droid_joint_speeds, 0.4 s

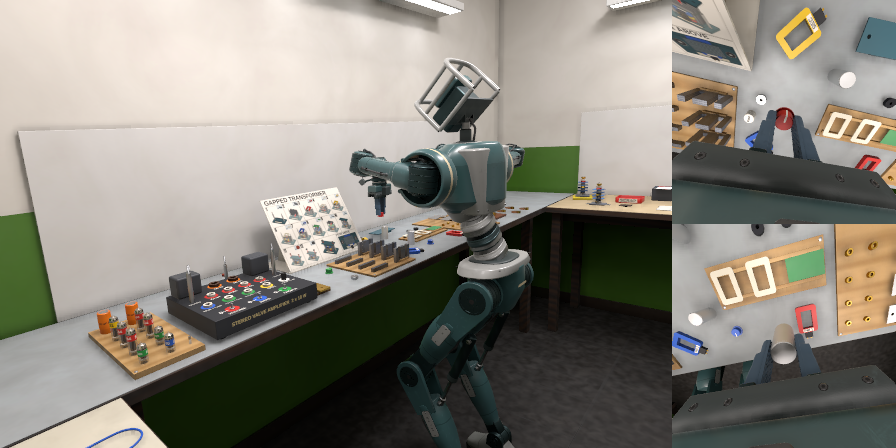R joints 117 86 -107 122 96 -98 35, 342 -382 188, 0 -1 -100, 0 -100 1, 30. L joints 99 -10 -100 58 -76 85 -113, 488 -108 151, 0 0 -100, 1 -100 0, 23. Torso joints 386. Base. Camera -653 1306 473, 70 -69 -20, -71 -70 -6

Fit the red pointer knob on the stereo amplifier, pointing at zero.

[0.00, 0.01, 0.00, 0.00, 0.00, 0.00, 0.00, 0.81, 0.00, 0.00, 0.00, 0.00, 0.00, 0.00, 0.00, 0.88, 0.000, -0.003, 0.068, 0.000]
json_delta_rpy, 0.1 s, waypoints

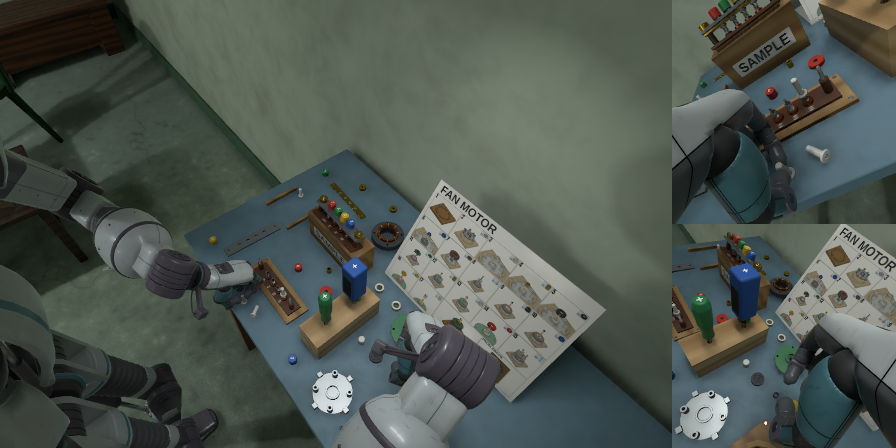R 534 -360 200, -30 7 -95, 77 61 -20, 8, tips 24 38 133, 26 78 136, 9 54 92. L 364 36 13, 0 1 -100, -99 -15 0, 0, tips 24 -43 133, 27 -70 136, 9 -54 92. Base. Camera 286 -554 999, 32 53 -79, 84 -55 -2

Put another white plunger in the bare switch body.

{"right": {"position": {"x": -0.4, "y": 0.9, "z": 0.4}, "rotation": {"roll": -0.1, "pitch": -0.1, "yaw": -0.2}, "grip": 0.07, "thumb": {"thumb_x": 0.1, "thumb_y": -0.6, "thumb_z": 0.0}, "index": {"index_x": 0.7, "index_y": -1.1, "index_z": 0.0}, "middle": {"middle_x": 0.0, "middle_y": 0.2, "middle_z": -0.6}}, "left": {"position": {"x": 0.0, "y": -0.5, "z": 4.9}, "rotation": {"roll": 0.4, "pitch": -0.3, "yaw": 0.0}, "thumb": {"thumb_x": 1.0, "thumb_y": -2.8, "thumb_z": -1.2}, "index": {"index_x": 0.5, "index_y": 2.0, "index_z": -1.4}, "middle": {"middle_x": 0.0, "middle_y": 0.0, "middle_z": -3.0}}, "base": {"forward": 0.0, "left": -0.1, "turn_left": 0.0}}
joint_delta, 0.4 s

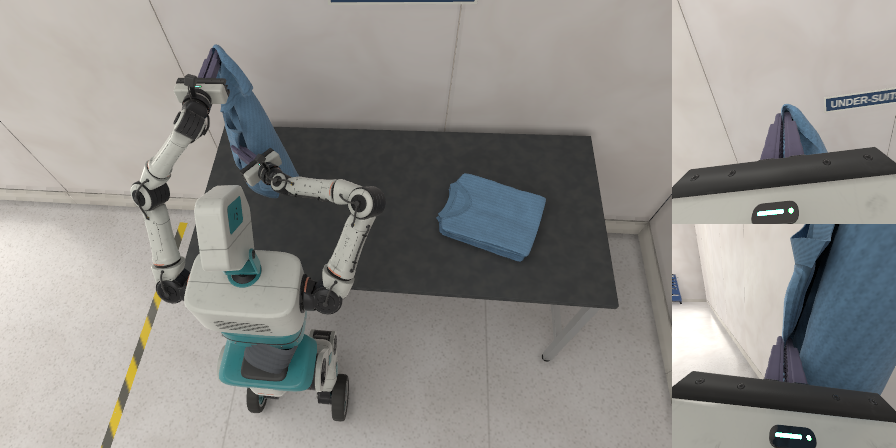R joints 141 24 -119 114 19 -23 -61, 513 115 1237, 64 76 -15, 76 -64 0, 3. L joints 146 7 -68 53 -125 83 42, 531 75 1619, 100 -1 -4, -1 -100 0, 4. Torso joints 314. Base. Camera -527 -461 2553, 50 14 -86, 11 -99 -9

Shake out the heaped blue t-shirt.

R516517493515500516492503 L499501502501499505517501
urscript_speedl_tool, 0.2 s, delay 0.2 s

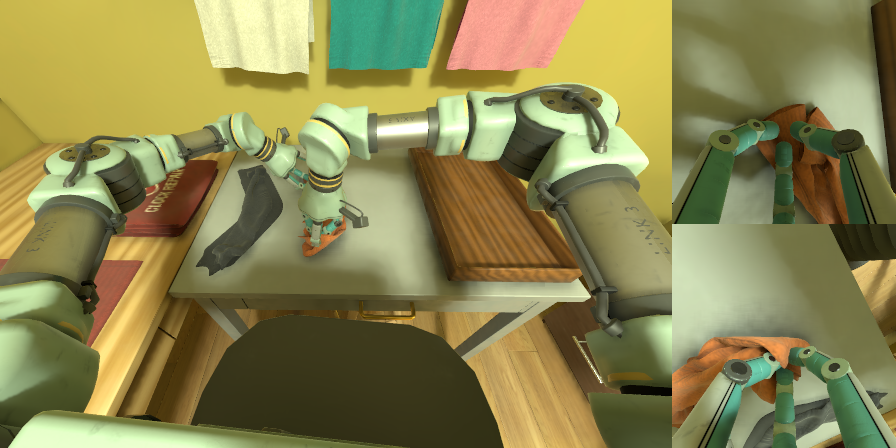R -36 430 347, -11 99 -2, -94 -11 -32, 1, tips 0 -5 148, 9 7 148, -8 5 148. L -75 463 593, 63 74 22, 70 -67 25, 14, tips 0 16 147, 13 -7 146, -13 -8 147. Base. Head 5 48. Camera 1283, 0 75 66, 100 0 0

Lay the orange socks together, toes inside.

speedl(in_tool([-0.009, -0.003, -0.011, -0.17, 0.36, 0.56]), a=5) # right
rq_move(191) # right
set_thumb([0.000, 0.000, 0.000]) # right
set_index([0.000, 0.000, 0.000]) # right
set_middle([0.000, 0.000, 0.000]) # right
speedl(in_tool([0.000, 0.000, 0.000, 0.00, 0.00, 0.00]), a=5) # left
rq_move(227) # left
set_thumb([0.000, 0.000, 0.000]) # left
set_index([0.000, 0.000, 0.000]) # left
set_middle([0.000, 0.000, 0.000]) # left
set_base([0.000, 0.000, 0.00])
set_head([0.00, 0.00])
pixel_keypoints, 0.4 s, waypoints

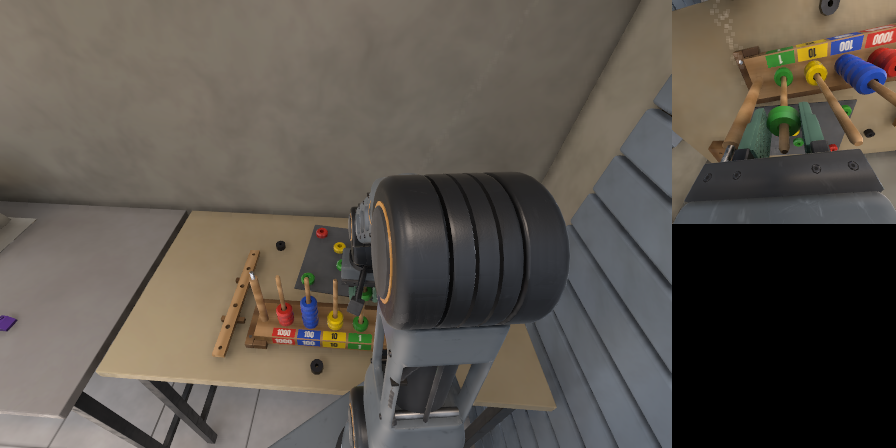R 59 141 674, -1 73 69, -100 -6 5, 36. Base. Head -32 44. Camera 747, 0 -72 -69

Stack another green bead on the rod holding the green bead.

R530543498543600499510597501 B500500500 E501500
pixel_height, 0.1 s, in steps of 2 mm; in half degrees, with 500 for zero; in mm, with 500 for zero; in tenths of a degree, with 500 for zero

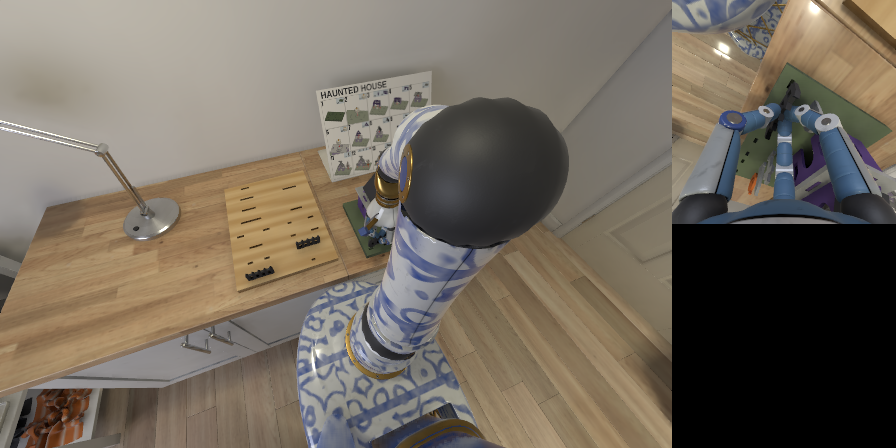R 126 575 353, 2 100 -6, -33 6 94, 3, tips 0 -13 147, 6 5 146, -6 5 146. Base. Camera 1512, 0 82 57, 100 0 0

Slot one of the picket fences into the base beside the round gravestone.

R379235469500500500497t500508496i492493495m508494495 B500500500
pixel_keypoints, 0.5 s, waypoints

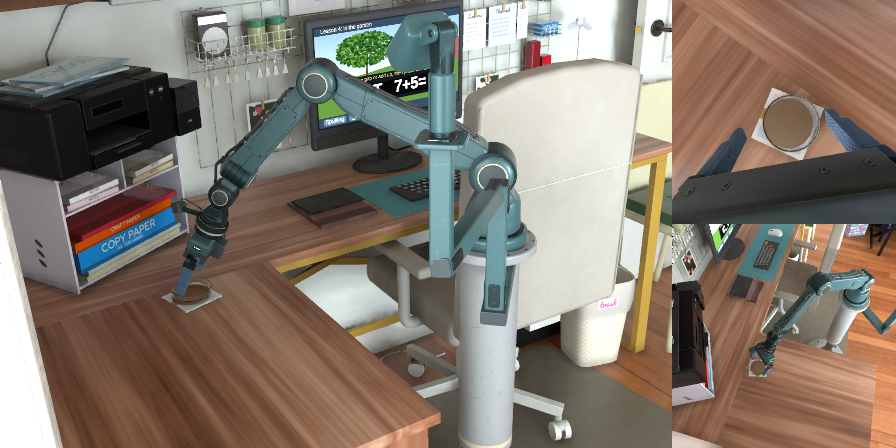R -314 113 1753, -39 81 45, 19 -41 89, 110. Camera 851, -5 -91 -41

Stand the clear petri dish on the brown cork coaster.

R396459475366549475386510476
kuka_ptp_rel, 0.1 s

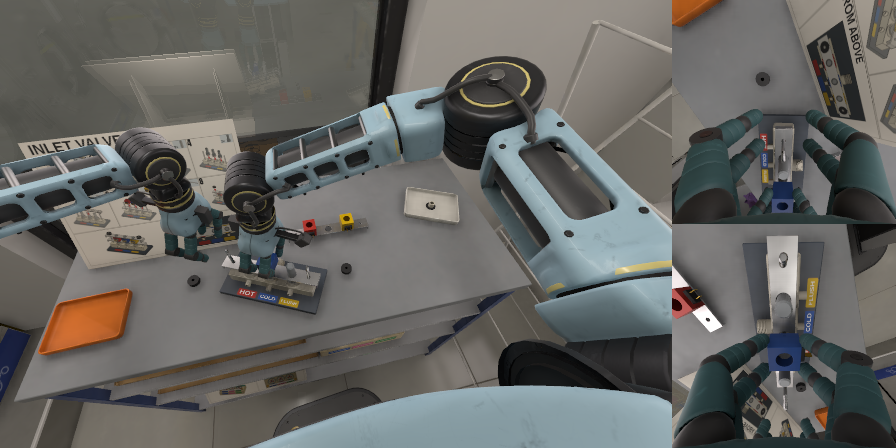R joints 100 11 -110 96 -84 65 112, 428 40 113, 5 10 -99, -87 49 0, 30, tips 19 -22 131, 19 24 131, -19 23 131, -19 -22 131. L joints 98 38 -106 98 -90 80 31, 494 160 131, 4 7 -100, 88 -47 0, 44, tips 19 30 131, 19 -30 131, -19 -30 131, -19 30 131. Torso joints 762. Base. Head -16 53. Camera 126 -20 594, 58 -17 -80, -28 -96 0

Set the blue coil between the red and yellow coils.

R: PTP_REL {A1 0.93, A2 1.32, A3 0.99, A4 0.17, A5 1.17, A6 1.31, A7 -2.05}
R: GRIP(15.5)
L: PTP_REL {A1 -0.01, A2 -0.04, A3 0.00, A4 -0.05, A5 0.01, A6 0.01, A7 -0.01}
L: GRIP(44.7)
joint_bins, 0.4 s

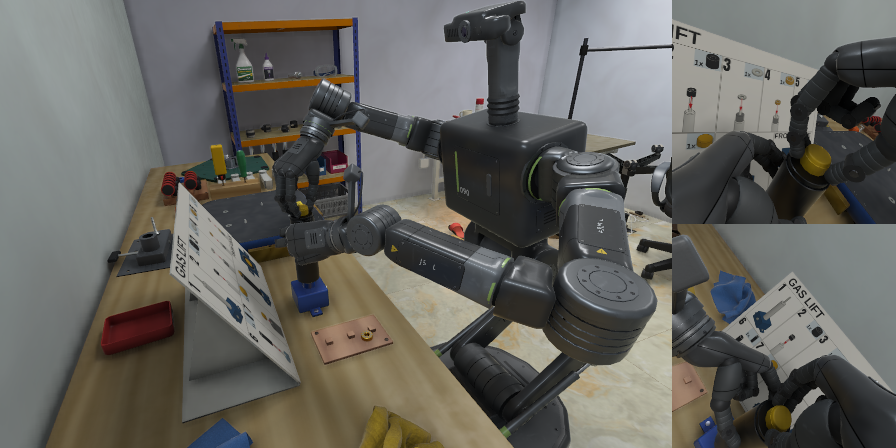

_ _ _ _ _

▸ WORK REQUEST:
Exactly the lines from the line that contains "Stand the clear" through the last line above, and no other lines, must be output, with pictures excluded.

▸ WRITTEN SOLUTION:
Stand the clear petri dish on the brown cork coaster.

R396459475366549475386510476
kuka_ptp_rel, 0.1 s

R joints 100 11 -110 96 -84 65 112, 428 40 113, 5 10 -99, -87 49 0, 30, tips 19 -22 131, 19 24 131, -19 23 131, -19 -22 131. L joints 98 38 -106 98 -90 80 31, 494 160 131, 4 7 -100, 88 -47 0, 44, tips 19 30 131, 19 -30 131, -19 -30 131, -19 30 131. Torso joints 762. Base. Head -16 53. Camera 126 -20 594, 58 -17 -80, -28 -96 0

Set the blue coil between the red and yellow coils.

R: PTP_REL {A1 0.93, A2 1.32, A3 0.99, A4 0.17, A5 1.17, A6 1.31, A7 -2.05}
R: GRIP(15.5)
L: PTP_REL {A1 -0.01, A2 -0.04, A3 0.00, A4 -0.05, A5 0.01, A6 0.01, A7 -0.01}
L: GRIP(44.7)
joint_bins, 0.4 s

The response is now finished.